RBI through their circular DBOD No. DL.BC.12928/20.16.003/2007-08 dated July 2, 2007 made it clear to the banks and financial institutions, “The identification of the wilful default should be made keeping in view the track record of the borrowers and should not be decided on the basis of isolated transactions/incidents. The default to be categorised as wilful must be intentional, deliberate and calculated”.
Many times, it is found that a borrower of many years of standing is branded as a wilful defaulter all of a sudden when his account is classified as Non-Performing Asset (NPA) based on the transactions conducted much before the classification of the account as NPA. The bank is subjected to many audits via internal audit, statutory audit, RBI audit, Special audit, periodical inspection by officers of the bank, periodical review of account etc. Some of the bigger branches have concurrent audit also. What is the purpose of having so many audits, inspection and reviews if they cannot identify such activities attributing to wilful defaulter at the right time? In this connection RBI states, “With a view to monitoring the end-use of funds, if the lenders desire a specific certification from the borrowers’ auditors regarding diversion / siphoning of funds by the borrower, the lender should award a separate mandate to the auditors for the purpose. To facilitate such certification by the auditors, the banks and FIs will also need to ensure that appropriate covenants in the loan agreements are incorporated to enable award of such a mandate by the lenders to the borrowers / auditors.

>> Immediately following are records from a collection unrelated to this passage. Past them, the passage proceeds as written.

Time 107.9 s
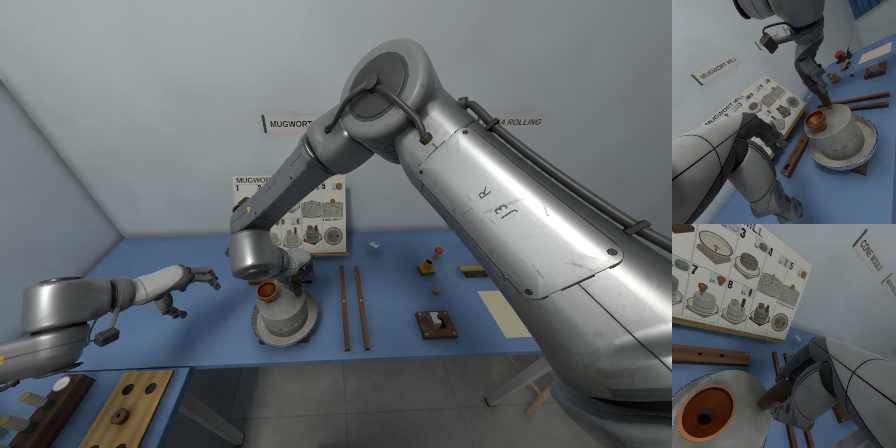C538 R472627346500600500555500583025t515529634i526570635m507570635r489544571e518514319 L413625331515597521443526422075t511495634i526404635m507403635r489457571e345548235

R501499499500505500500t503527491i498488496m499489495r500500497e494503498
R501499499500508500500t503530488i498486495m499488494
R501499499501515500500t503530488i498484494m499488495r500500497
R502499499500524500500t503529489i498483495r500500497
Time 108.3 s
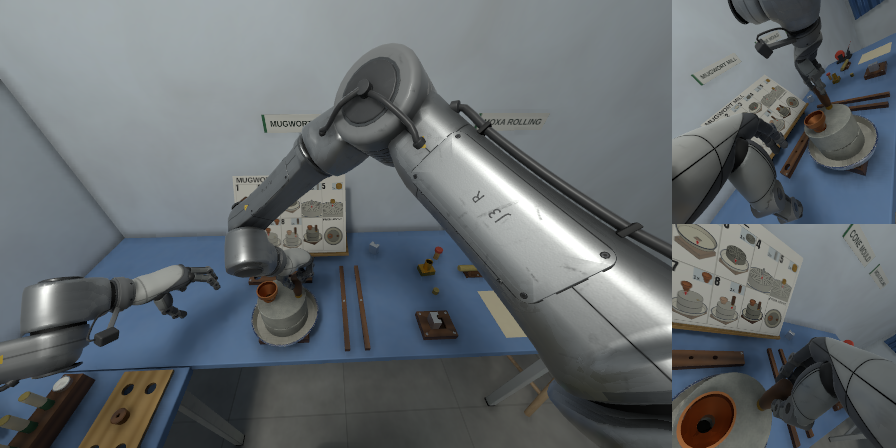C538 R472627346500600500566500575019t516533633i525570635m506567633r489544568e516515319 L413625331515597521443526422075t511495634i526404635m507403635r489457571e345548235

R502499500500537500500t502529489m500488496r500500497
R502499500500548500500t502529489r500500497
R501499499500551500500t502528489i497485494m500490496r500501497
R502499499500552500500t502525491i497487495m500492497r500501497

In addition to the above, banks are advised that with a view to ensuring proper end-use of funds and preventing diversion / siphoning of funds by the borrowers, lenders could consider engaging their own auditors for such specific certification purpose without relying on certification given by borrower’s auditors. However, this cannot substitute a bank’s basic minimum own diligence in the matter”. Besides, “Role of Internal Audit / Inspection: The aspect of diversion of funds by the borrowers should be adequately looked into while conducting internal audit / inspection of their offices / branches and periodical reviews on cases of wilful defaults should be submitted to the Audit Committee of the bank”. Whether such reporting is being done and follow up actions are being undertaken are speculations because if such actions are undertaken at the right time, it would have prevented the defaulter syndrome much early and would have saved the situations of NPA creations.

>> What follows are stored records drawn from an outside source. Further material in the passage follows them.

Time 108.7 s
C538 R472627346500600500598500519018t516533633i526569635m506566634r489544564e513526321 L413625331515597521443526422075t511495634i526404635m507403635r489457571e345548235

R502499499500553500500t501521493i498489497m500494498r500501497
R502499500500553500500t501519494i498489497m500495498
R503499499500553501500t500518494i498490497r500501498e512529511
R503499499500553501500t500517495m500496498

Indian management system, from experience, is found to adopt the method of fixing responsibility and punishing rather than analysing the problem and solving it. In our banking system all too often our bankers shrink from their responsibilities and choose to do what is officially expedient.The concept of wilful defaulter is very essential but to make it effective, the implementation should be on a proven basis not on the basis of speculations and as a policy of expediency. It should follow the legal dictum “Let hundred culprits escape but not one innocent be punished”.